Yellow warning signs — Danger: Unstable Cliffs – Stay Back — that pepper coastal cliffs from northern California to the U.S.-Mexico border may seem overly dramatic to the casual observer. But actively eroding cliffs make up the majority of the California coastline, and sudden landslides and collapses have caused injuries and several fatalities in recent years. In addition, eroding cliffs currently threaten highways, houses, businesses, military bases, parks, power plants, and other critical facilities — billions of dollars of development.
Research suggests that erosion rates will increase as sea level rises, further exacerbating these problems. “It is critical we study current and historical cliff retreat so we can better plan for the future,” said Adam Young, a researcher at Scripps Institution of Oceanography at the University of California San Diego, who recently published a large-scale analysis of coastal cliff erosion in California.
The study, published in the journal Geomorphology, and funded by California Sea Grant, provides accurate erosion rates for 680 miles of the California coast, from the U.S.-Mexico border to Bodega Head in Sonoma County. It identifies areas that have eroded faster than others, and introduces a new experimental hazard scale to identify areas that may be at greater risk of impending collapse. It is the first such large-scale study in California using LiDAR data — laser elevation data recorded in aerial surveys — which were used to create detailed 3D elevation maps.
Existing cliff erosion studies are often small scale, use a variety of techniques, and often rely on lower-quality data sources, providing a patchwork across the state. “What’s unique about this study is that it applies a consistent methodology across a very large area using accurate high-resolution laser data,” Young said.
While some of the basic causes of coastal cliff erosion — such as rainfall and waves — are clear, this has not translated into a simple way to predict future erosion rates or identify areas at risk. Variation in cliff geology, beach protection, exposure to weather, and other factors also complicate predicting erosion rates.
Previous research has identified clear correlations between rainfall and coastal erosion in southern California, but the impact of storm waves has been more elusive. “It’s difficult to measure,” Young said. “We lack field observations because with powerful waves crashing against the cliff, it is not an easy place to make measurements.”
Variation in cliff geology, beach protection, exposure to weather, and other factors also complicate predicting erosion rates.
Understanding erosion, preventing disaster
To create a consistent analysis of recent cliff changes, Young compared two massive LiDAR data sets — 3D maps of the California coastline recorded 11 years apart. The greatest cliff erosion rates were found in San Onofre, Portuguese Bend, Palos Verdes, Big Sur, Martins Beach, Daly City, Double Point, and Point Reyes. Young then compared the recent cliff erosion maps to historical records from 1932 and 1934. By comparing the different maps, he built an analysis for the majority of the state’s coastline, showing both recent and historical erosion rates.

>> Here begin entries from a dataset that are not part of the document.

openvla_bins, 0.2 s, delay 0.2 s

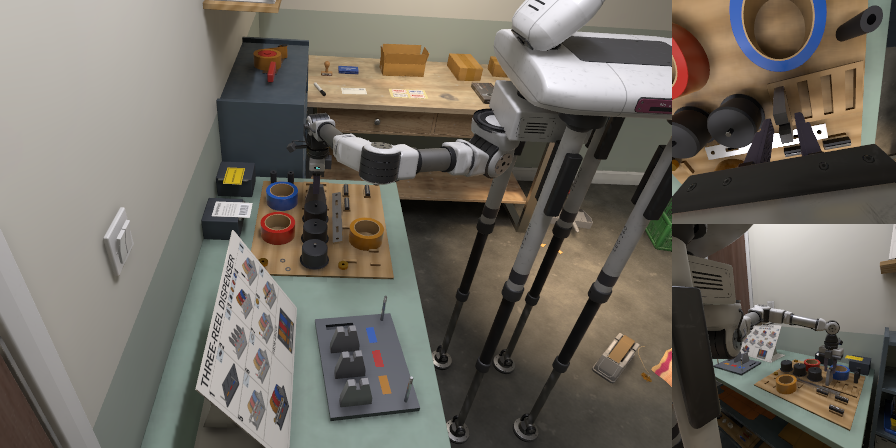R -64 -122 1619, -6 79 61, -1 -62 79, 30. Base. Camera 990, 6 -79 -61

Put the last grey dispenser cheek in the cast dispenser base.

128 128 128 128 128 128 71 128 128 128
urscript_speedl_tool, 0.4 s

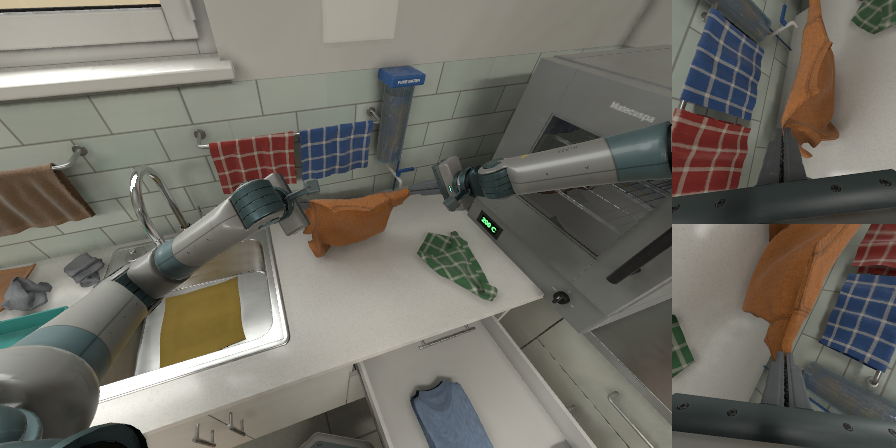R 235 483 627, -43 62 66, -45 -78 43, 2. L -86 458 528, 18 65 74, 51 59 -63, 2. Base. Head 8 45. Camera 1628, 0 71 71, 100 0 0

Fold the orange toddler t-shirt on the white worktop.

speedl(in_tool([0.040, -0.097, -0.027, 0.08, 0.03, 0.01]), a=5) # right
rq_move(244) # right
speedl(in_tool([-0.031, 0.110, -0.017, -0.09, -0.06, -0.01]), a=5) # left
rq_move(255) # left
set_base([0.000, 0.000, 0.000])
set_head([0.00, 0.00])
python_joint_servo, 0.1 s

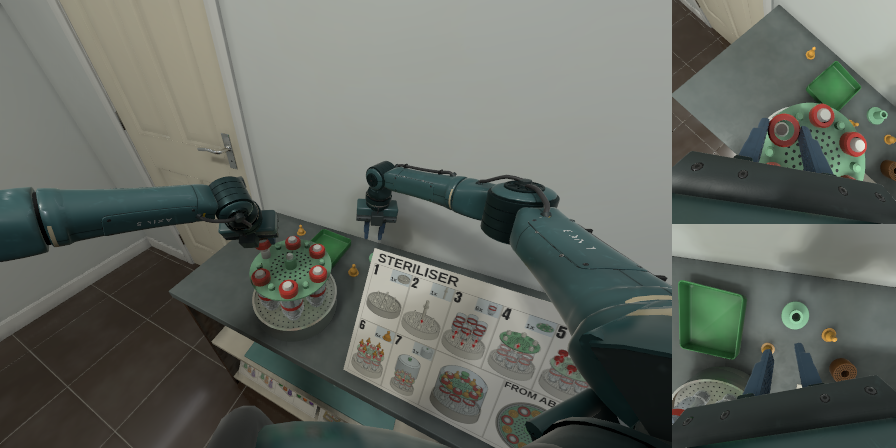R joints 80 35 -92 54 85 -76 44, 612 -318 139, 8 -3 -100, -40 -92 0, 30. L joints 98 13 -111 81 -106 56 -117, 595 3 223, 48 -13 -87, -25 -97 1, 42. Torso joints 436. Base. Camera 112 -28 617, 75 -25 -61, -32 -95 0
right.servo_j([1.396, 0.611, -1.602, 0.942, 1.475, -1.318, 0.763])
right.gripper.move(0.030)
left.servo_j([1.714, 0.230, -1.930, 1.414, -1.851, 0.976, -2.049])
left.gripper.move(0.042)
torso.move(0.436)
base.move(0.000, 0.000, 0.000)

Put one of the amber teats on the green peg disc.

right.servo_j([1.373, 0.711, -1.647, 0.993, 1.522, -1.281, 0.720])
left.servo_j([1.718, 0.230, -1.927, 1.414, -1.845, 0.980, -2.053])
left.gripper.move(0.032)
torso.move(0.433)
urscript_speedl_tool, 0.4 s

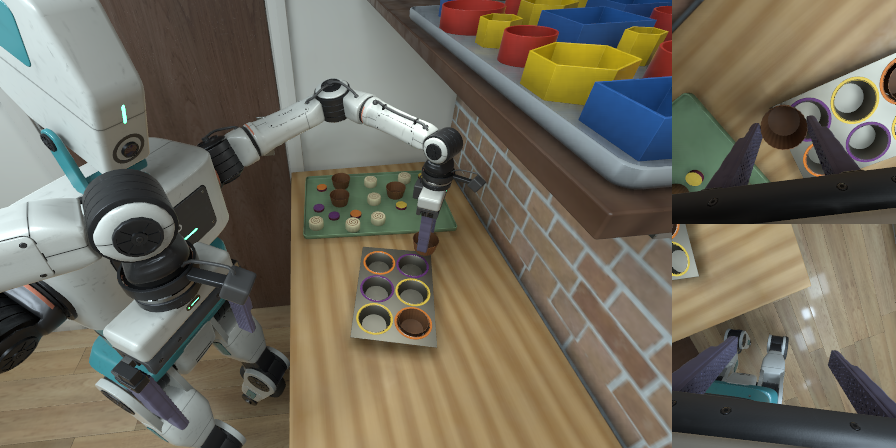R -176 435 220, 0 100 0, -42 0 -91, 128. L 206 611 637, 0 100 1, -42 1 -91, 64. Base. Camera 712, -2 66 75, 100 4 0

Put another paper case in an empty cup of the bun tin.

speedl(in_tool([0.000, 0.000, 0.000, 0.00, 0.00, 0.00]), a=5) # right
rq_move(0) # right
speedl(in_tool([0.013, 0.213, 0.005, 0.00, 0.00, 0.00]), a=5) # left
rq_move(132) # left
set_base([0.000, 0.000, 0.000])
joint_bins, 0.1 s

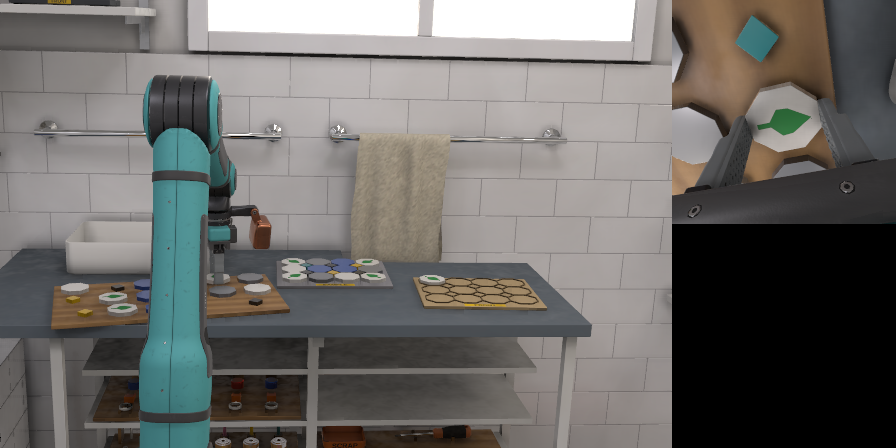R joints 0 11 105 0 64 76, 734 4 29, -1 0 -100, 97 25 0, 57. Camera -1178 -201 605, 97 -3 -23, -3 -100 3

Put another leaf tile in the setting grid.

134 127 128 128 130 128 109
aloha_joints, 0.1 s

The study shows that the historical cliff erosion rate does not always provide a good prediction of future rates. “The results show that if a cliff experienced a large of amount of erosion during one time period, it was followed by a time period with very little erosion, and the cliff could be relatively stabilized for a time,” Young said. “It will mobilize again, but we don’t know when and more research is needed to better understand the time cycles involved.”
Young also found that cliffs with high erosion rates in recent times were often preceded by time periods with very little erosion. These are key findings because models predicting future cliff retreat are often based on projecting the historical rates.
Young also introduced a new experimental measure to identify the riskiest precipices. Previous research had suggested that the difference between erosion rates of the cliff face compared to the cliff top could indicate instability — in short, the cliff steepness. When he applied this hazard index, Young identified worrisome spots along the California coast, including San Onofre State Beach, Big Sur, Martins Beach, and Daly City.
A reality check for planners
Young is currently working on a set of maps to be made available to the public, and he has presented the work at scientific conferences. “I hope that this study will help improve models that predict erosion, help identify hazardous areas, and assist policymakers who are working to protect our coast,” Young said.
The research has already caught the attention of planners at the California Coastal Commission, a state agency charged with preserving and protecting the coastline for current and future generations. “The study could be particularly useful for local governments looking to update their local coastal programs in light of climate change and sea level rise,” said Lesley Ewing, a senior coastal engineer for the commission.
While the study does not provide projections for future erosion rates, researchers expect that sea-level rise will contribute to faster erosion rates and greater risk to public and private coastal property, and governments are working to plan for the impacts.
“The coast of California is stacked with very expensive real estate — not to mention power plants, wastewater treatment facilities, and highways,” Ewing said. Some of this is already at risk — more than 100 miles of shoreline armory has been built to protect it, and more will be at risk in the future.
“There’s so much opportunity to use this research; this could serve as a reality check for planners who often focus on specific regions and smaller scales,” Ewing said.
The research was also supported by the California Department of Parks and Recreation, Division of Boating and Waterways.